When a man fulfills his perceived duties of servant hood he will be rewarded with what Hornstein cringingly refers to again and again as "bounty" and "libidinal bounty" at that. It really is a form of male chauvinism. By placing women on such a high pedestal it become in possible to see her as someone who can be an equal in the relationship. She can not give to the "Man-Servant" because all he can perceive is gratitude.

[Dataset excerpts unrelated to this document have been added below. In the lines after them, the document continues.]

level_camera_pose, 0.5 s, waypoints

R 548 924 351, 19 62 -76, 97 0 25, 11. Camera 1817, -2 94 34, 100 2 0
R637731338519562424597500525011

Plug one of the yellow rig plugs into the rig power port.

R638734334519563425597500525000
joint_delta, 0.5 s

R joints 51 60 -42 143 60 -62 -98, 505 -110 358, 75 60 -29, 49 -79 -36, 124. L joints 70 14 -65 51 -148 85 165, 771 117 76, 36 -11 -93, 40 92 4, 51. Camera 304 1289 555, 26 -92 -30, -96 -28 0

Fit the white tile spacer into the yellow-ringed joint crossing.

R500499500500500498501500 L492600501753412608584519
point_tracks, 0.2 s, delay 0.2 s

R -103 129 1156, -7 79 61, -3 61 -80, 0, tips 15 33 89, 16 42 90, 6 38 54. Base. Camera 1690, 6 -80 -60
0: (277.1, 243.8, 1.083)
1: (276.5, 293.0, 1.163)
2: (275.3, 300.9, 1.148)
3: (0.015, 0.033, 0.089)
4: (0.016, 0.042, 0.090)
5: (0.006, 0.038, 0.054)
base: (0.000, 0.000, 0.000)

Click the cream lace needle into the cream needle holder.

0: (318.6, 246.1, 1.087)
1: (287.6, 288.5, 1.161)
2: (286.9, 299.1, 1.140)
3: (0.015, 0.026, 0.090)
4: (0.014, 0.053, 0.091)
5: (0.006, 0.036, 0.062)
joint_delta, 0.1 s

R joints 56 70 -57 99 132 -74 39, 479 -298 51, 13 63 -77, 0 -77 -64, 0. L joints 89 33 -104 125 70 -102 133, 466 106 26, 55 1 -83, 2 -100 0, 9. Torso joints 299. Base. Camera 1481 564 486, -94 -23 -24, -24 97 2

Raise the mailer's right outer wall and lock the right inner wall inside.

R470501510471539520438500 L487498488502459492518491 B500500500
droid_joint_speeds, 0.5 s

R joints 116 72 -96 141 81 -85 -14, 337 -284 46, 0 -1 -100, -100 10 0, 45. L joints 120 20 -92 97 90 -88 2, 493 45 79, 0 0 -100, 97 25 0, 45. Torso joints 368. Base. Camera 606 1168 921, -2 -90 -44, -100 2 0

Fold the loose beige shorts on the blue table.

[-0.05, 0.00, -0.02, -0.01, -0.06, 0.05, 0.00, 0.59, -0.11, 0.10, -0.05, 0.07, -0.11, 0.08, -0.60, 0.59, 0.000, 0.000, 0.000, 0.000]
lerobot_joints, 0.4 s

She can not support him or "guard his back" as it were because he can not relax around her, he is always on duty to serve, and ironically, by serving he becomes dominant.
Hornstein says:
"Male dominance is a myth that feeds the fantasies of men and women caught up in their respective syndromes...Men's formal, external, in-the world power is offset by women's informal, internal between-people power...because men's domination of women rests on the belief that the latter have the, as yet, undelivered power to give them the life that they want, women have counter power." pg. 42
There are three distinct manifestations of "Man-Servant:"
1.
The Minister-- Worshiping Women - "Ministers are seeks or an affirmative answer to the question 'Am I a good provider?'...the standards that they are trying to achieve are elusive...regardless of how much loving joy women may put into their response, doubts persist and the ministers never feel satisfied... In the end, they deal with their disappointment by punishing both themselves and the women who they turned into goddessess " pg. 48
- They do for women.
2.
The Educator-- Guiding Women - "Educators treat women as if they need to be hoisted to their feet and supported, and want men to do it for them... [they] focus on the inadequacies they see in women. Their only aim, these men proclaim, is to help women realize their real potential by making up for their unfortunate lacks." pg. 61
- They do to women.
3.
The Lancelot-- Dazzling Women - "Lancelots take over, manage, and protect...[they] perform in order to titillate, excite, and lure women...[they] embrace a 'to the winner goes the spoils' mentality, which depicts women as 'the spoils': Women are powerless, passive pawns who automatically give their affirming, magical favor to the knight with the winning lance." pg. 76
- They do in front of women.
There are three stages of a relationship with a "Man-Servant:"
1. Wanting and Serving
2. Disillusionment and Blame
3. Rage and Oppression
The following are excerpts from the book that stood out to me as significant. For instance, pertaining to women and the workplace: "The genderfication of work victimizes women while paradoxically increasing men's sense of vulnerability." pg.120
"The [men that are comfortable with themselves] are free to be men because they do not feel compelled to act like men." pg. 138 In the words of John and Paul: "Let it be."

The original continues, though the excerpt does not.